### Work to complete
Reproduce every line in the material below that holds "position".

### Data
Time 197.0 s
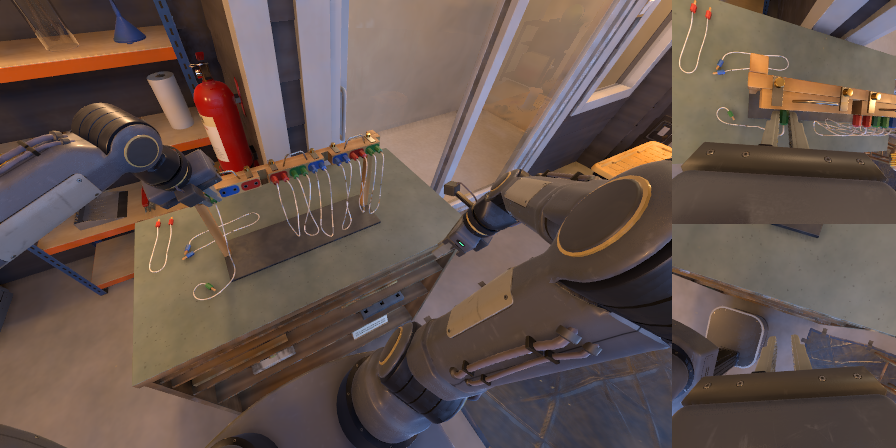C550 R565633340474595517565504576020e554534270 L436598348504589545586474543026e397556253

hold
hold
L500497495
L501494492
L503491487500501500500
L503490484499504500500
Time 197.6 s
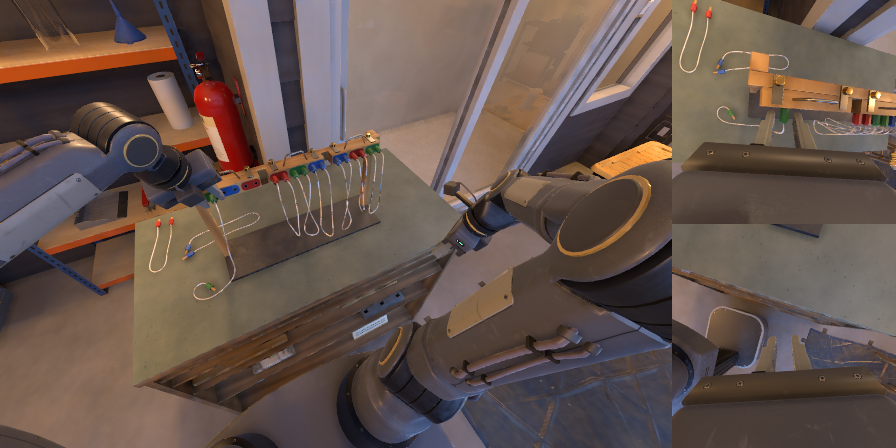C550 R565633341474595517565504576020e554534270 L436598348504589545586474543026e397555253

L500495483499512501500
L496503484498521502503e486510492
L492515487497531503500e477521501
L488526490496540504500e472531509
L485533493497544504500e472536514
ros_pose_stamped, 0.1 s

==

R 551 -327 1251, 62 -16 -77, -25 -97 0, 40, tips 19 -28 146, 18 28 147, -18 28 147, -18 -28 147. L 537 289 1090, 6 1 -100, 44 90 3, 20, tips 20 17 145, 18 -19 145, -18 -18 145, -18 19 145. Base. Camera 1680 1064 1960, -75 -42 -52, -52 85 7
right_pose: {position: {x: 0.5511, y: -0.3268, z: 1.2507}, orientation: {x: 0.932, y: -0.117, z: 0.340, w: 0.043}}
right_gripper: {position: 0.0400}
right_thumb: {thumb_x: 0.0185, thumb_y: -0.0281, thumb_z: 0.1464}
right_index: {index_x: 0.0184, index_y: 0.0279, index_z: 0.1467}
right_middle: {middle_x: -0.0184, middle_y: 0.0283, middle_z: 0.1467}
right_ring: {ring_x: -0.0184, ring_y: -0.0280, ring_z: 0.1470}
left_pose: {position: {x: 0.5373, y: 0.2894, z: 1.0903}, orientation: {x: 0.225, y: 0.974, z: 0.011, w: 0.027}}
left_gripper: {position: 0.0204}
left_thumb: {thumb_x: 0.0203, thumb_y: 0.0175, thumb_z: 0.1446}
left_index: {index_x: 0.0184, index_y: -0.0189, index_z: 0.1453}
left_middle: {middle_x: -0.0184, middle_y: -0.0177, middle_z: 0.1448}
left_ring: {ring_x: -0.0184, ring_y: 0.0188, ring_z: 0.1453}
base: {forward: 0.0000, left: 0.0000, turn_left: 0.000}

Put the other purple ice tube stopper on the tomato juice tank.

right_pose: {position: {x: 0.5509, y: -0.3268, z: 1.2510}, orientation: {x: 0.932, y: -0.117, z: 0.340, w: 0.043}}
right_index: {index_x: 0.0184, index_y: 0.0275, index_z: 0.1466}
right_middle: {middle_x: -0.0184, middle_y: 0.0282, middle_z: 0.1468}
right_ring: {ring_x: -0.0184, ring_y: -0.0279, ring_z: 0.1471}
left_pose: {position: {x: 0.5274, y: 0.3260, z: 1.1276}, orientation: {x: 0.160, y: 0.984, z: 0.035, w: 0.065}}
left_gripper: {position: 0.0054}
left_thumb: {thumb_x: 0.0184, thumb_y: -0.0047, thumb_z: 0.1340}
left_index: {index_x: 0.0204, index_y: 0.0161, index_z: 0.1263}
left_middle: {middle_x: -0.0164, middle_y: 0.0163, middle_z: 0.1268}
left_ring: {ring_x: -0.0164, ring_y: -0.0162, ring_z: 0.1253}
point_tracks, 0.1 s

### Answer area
right_pose: {position: {x: 0.5511, y: -0.3268, z: 1.2507}, orientation: {x: 0.932, y: -0.117, z: 0.340, w: 0.043}}
right_gripper: {position: 0.0400}
left_pose: {position: {x: 0.5373, y: 0.2894, z: 1.0903}, orientation: {x: 0.225, y: 0.974, z: 0.011, w: 0.027}}
left_gripper: {position: 0.0204}
right_pose: {position: {x: 0.5509, y: -0.3268, z: 1.2510}, orientation: {x: 0.932, y: -0.117, z: 0.340, w: 0.043}}
left_pose: {position: {x: 0.5274, y: 0.3260, z: 1.1276}, orientation: {x: 0.160, y: 0.984, z: 0.035, w: 0.065}}
left_gripper: {position: 0.0054}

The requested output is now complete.